Does this revision adequately address and solve the problems posed by the current rules? Can you formulate a better rule?

d. Disclosure Permitted by the Rules or Required by Law or Court Order:

The Code contained an express provision, DR 4-101(c) (2), that permitted an attorney to disclose confidences or secrets where required by law or allowed by the Code. The Model Rules do not, within Rule 1.6 itself, contain a similar provision. The Commentary indicates that a "lawyer must comply with the final orders of a court or other tribunal of competent jurisdiction requiring the lawyer to give information about the client," ¶ 19, and that, in addition to specific provisions of the Rules that mandate or permit disclosure, "a lawyer may be obligated or permitted by other provisions of law to give information about a client." ¶ 20. The Commentary further adds that "[w]hether another provision of law supersedes Rule 1.6 is a matter of interpretation beyond the scope of these Rules, but a presumption should exist against supersession." Id.

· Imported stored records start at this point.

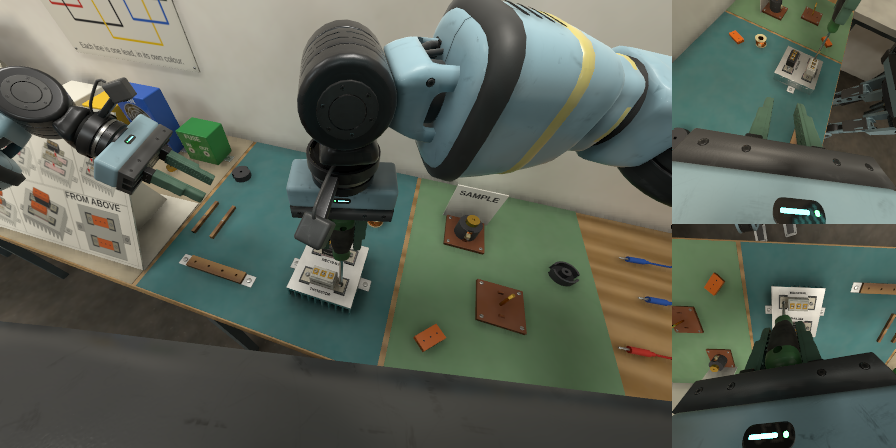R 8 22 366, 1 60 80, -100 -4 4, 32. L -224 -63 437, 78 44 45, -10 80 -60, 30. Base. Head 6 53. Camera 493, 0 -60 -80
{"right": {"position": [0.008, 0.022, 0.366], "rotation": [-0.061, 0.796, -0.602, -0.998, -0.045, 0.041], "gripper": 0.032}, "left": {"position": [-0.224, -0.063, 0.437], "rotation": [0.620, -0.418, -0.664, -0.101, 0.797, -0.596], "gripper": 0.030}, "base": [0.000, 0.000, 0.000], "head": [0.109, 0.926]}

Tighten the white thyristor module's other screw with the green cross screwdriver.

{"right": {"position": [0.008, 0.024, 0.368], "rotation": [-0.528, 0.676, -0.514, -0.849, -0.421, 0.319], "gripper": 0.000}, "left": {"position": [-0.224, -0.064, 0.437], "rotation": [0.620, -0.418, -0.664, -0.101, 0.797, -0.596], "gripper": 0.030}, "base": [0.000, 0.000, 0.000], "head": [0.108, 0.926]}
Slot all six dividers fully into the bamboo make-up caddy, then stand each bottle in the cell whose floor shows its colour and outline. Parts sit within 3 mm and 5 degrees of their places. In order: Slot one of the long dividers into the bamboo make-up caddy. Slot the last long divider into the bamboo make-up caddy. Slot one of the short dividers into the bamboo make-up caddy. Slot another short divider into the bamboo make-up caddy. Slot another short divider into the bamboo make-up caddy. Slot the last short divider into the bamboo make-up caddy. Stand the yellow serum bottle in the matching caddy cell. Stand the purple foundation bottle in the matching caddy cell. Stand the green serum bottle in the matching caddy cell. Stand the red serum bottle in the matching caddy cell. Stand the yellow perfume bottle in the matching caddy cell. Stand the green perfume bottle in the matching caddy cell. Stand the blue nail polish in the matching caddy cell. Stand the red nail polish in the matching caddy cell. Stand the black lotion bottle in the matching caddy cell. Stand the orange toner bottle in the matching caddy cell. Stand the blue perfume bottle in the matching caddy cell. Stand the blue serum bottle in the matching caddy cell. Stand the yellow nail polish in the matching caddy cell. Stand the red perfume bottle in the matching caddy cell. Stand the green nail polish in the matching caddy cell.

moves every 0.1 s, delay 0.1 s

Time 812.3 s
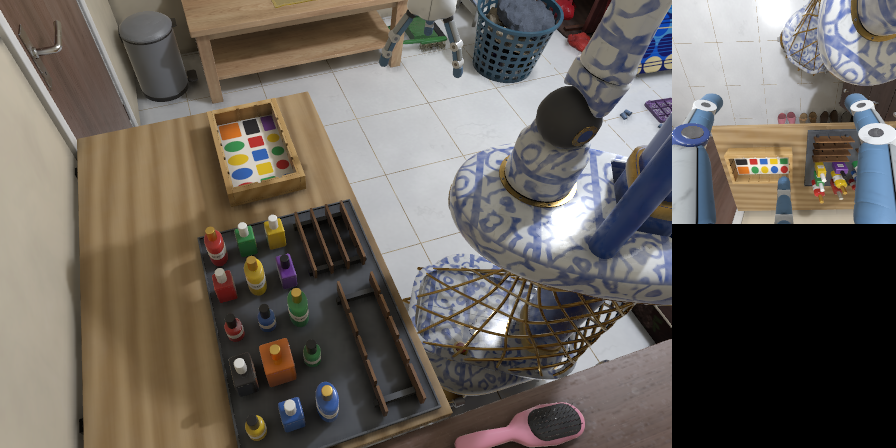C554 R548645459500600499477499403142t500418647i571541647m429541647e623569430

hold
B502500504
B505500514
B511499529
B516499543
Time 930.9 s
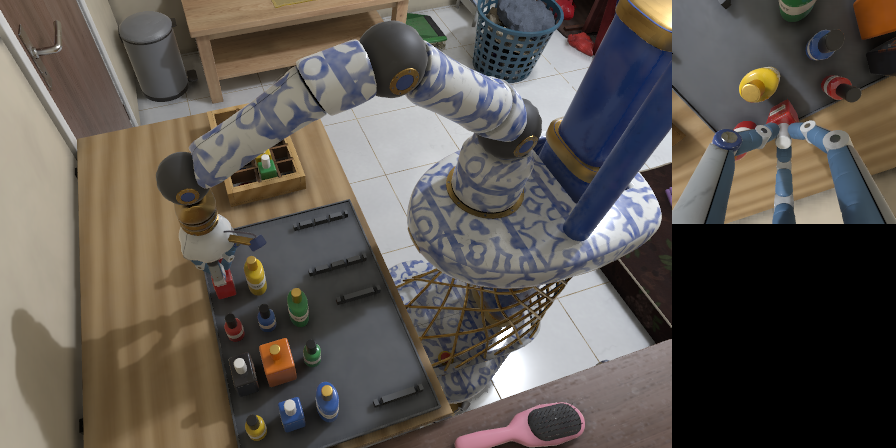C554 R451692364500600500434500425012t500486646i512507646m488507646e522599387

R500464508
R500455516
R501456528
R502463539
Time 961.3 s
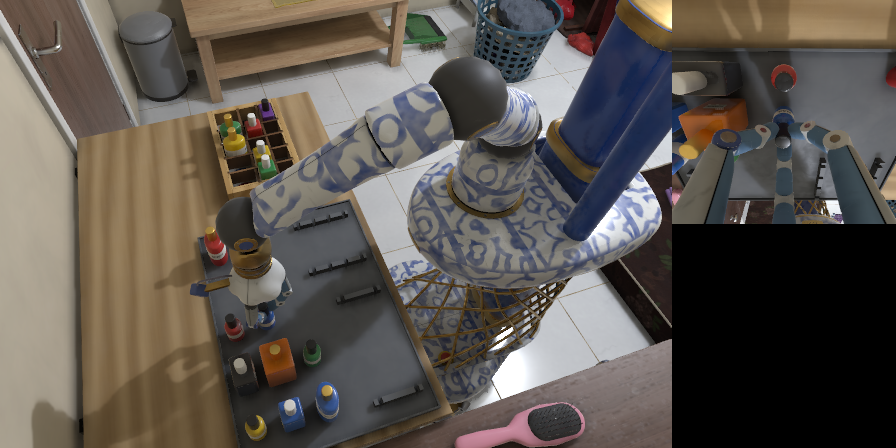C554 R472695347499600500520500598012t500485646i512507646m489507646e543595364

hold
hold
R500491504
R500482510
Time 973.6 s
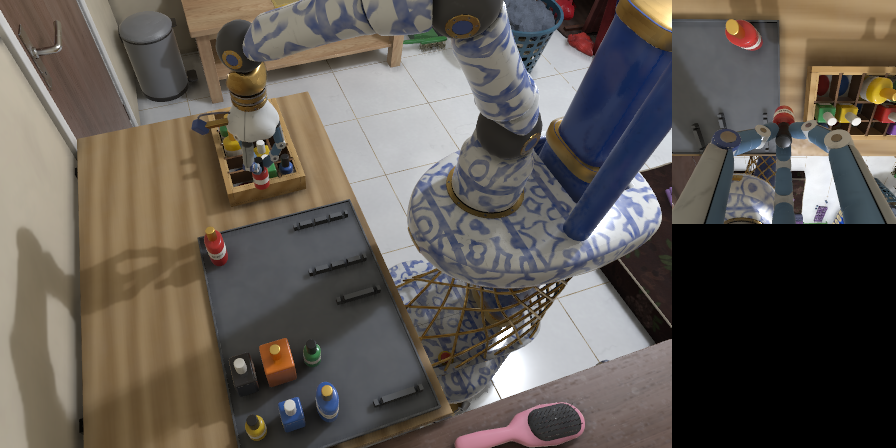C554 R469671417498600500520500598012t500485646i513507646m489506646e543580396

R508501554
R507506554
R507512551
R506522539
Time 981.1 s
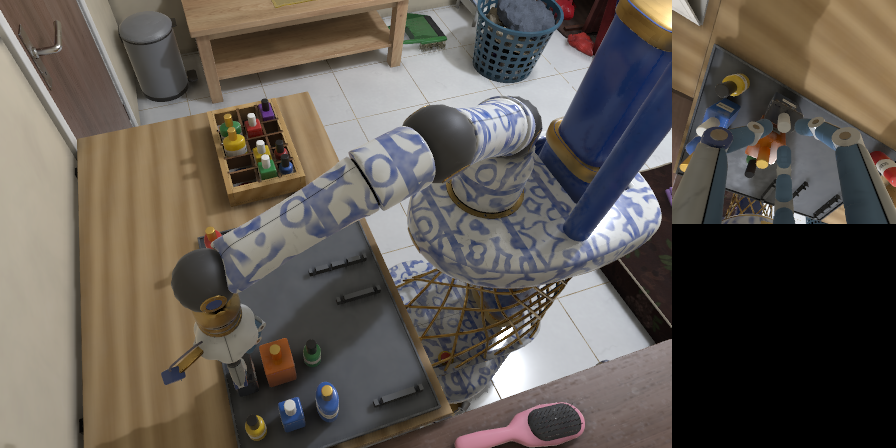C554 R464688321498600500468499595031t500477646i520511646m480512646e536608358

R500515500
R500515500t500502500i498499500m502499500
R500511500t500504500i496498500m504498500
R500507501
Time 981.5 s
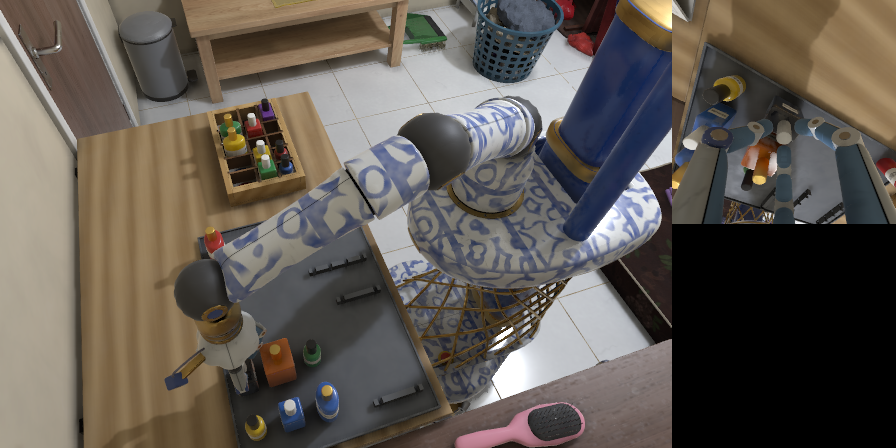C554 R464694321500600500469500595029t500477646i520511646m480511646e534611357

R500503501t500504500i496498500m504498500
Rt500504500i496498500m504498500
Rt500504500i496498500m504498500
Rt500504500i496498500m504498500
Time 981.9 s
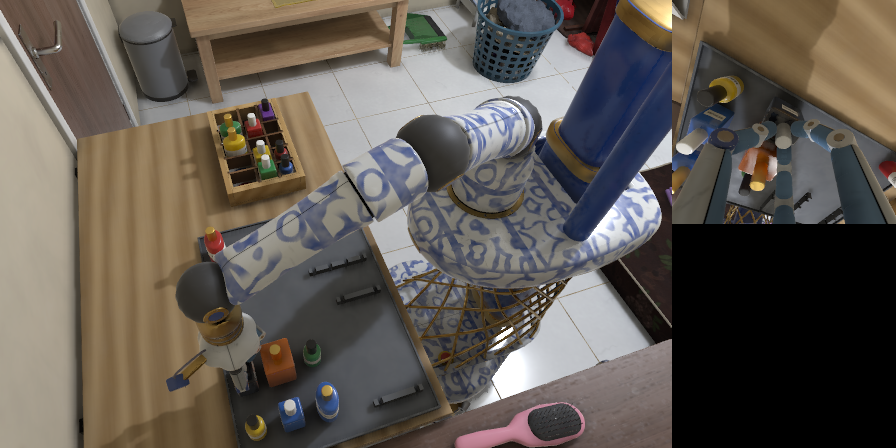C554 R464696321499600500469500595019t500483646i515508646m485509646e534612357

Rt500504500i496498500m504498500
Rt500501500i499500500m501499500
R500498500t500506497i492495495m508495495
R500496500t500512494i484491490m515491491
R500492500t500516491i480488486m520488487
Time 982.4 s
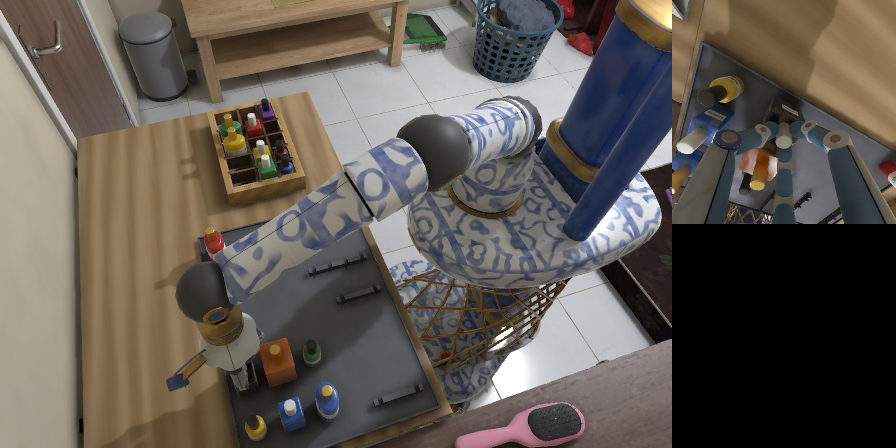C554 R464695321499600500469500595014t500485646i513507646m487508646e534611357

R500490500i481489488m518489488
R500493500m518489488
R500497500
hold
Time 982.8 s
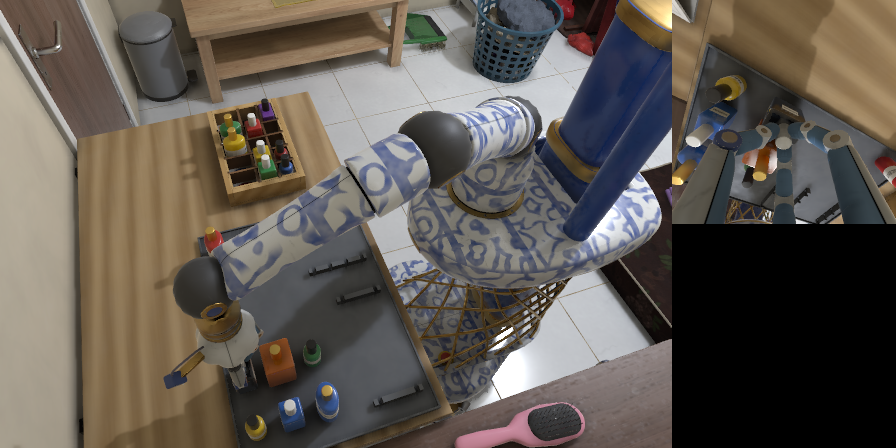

Whether the Rules or the policies underlying them would prevent a citation of contempt for failure to comply with a court order is not clear, but the probable answer is no. Nor is it likely that the Rules or their underlying policy of confidentiality would prevent the application of criminal sanctions against an attorney who refused to disclose information required by law. In a case involving an attorney who was charged with a public health violation for failing to disclose the location of a body he learned in a confidential communication from his client (a defendant on trial for murder) and for failing to provide burial, the New York Court dismissed the indictment, finding the confidentiality claim outweighed the "trivia of a pseudo-criminal statute," People v. Belge, 372 N.Y.S.2d 798 (1975). The court speculated, however, that it would have had more difficulty had the charge been obstruction of justice.

The best course of action for an attorney faced with what he or she considers an erroneous, although binding, order to disclose client confidences or produce protected documents would be to attempt to appeal the decision rather than comply. See Note, Attorney-Client Privilege - Contempt: The Dilemma in Nondisclosure of Possibly Privileged Information, 45 Wash. L. Rev. 181 (1970); see also ABA Formal Op. 94-385 (1994), which requires a lawyer receiving a subpoena to attempt to limit the request on any legitimate grounds. If the ultimate decision goes against the attorney, however, failure to comply could lead to both contempt and discipline, and compliance at that point is appropriate. See Restatement § 115, which allows disclosure when required by law "after the lawyer takes reasonably appropriate steps to assert that the information is privileged or otherwise protected against disclosure."

Note that, while generally the Model Rules do not require disclosure by their own terms, Rule 3.3 directly overrides confidentiality and may require that the lawyer reveal confidential information in some circumstances. Where this rule is involved, disclosure may be mandatory. This Rule will be discussed at length in the next section.